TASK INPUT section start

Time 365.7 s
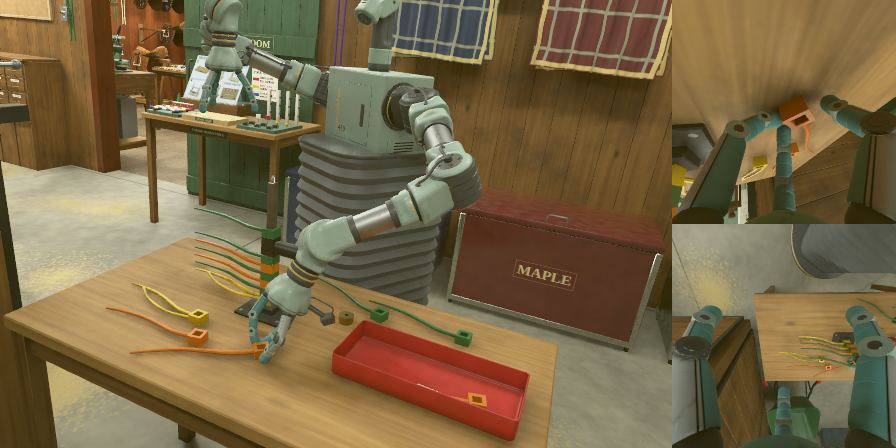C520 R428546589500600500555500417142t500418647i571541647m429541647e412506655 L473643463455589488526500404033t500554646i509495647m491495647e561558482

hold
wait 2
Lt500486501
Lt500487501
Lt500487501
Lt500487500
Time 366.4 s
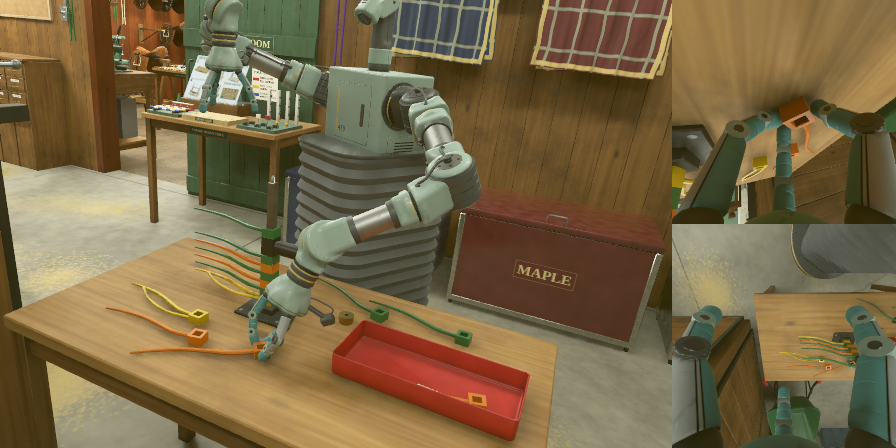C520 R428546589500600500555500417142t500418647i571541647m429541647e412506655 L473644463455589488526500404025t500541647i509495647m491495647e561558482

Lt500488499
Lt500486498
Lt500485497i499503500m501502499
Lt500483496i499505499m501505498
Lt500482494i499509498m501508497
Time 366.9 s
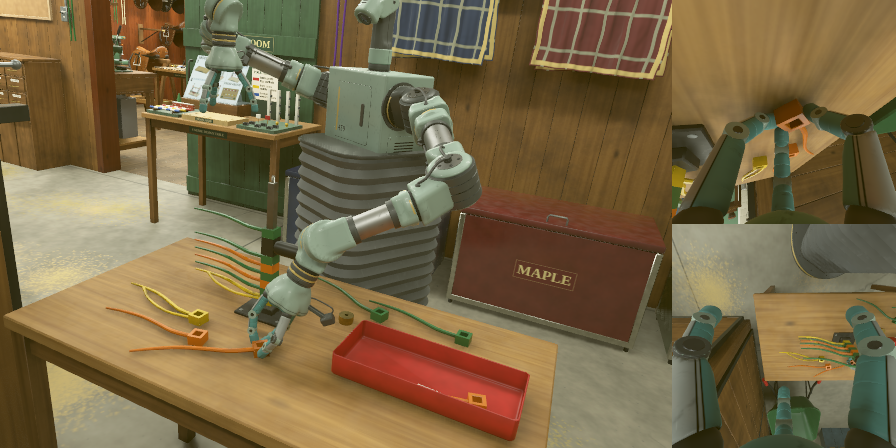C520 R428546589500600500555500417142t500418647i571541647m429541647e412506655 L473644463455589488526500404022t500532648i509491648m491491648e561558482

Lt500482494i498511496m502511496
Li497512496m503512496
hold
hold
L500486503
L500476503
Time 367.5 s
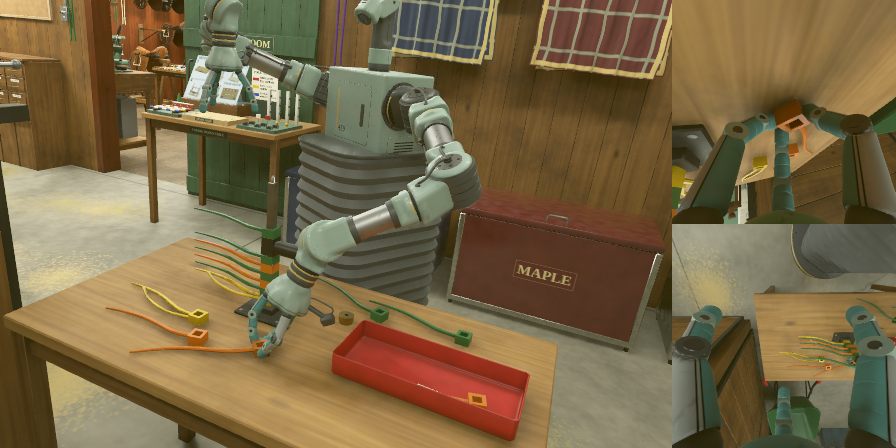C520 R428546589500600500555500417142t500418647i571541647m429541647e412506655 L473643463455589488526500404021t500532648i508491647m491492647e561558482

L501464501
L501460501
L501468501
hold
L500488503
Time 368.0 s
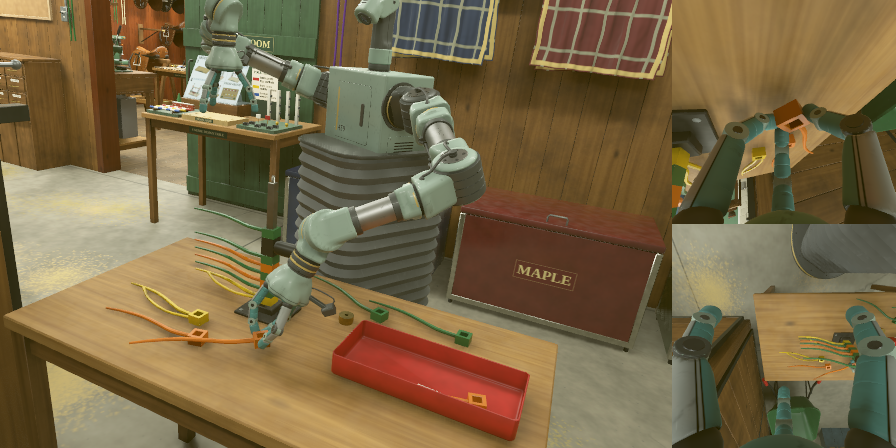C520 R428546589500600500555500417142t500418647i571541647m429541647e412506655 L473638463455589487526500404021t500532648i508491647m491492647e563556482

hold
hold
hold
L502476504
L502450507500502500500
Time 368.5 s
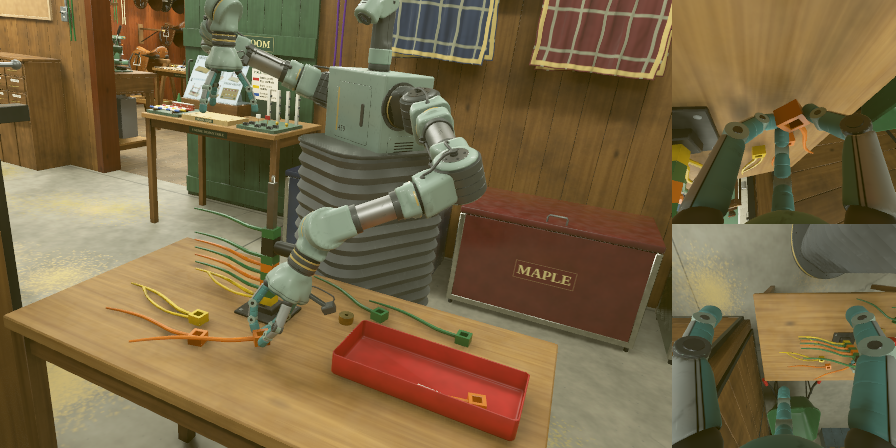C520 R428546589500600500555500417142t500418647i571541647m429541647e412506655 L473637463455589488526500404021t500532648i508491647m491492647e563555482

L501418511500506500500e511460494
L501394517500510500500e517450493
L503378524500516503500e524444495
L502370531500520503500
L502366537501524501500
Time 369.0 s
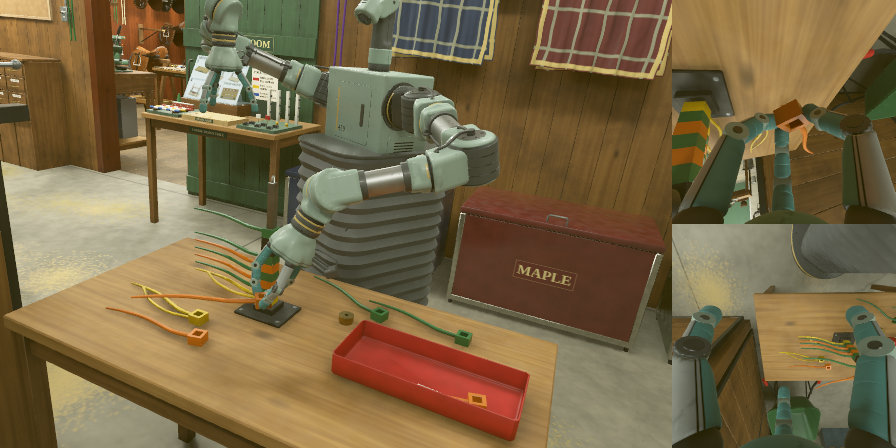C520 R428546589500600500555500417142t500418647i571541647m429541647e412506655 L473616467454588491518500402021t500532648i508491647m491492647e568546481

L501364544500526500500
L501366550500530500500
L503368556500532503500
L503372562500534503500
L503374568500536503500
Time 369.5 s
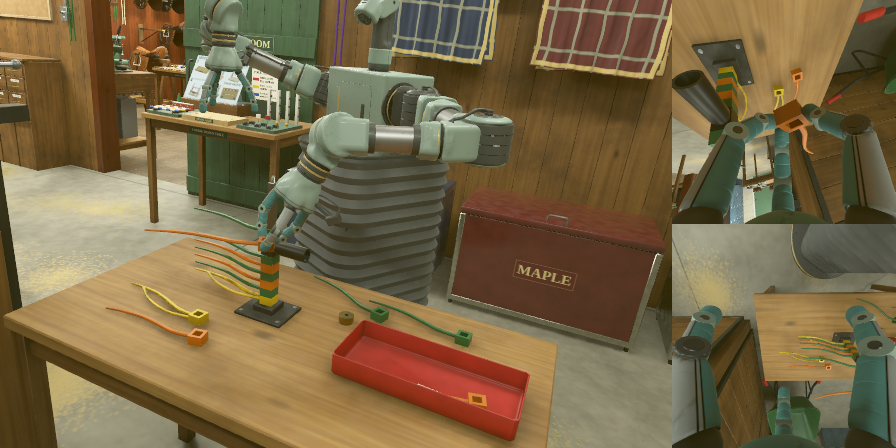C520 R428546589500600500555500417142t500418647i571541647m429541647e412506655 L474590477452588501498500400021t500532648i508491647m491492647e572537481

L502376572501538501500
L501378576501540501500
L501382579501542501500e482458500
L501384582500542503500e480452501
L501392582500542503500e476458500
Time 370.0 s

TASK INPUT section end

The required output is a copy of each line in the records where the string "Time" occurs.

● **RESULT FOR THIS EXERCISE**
Time 365.7 s
Time 366.4 s
Time 366.9 s
Time 367.5 s
Time 368.0 s
Time 368.5 s
Time 369.0 s
Time 369.5 s
Time 370.0 s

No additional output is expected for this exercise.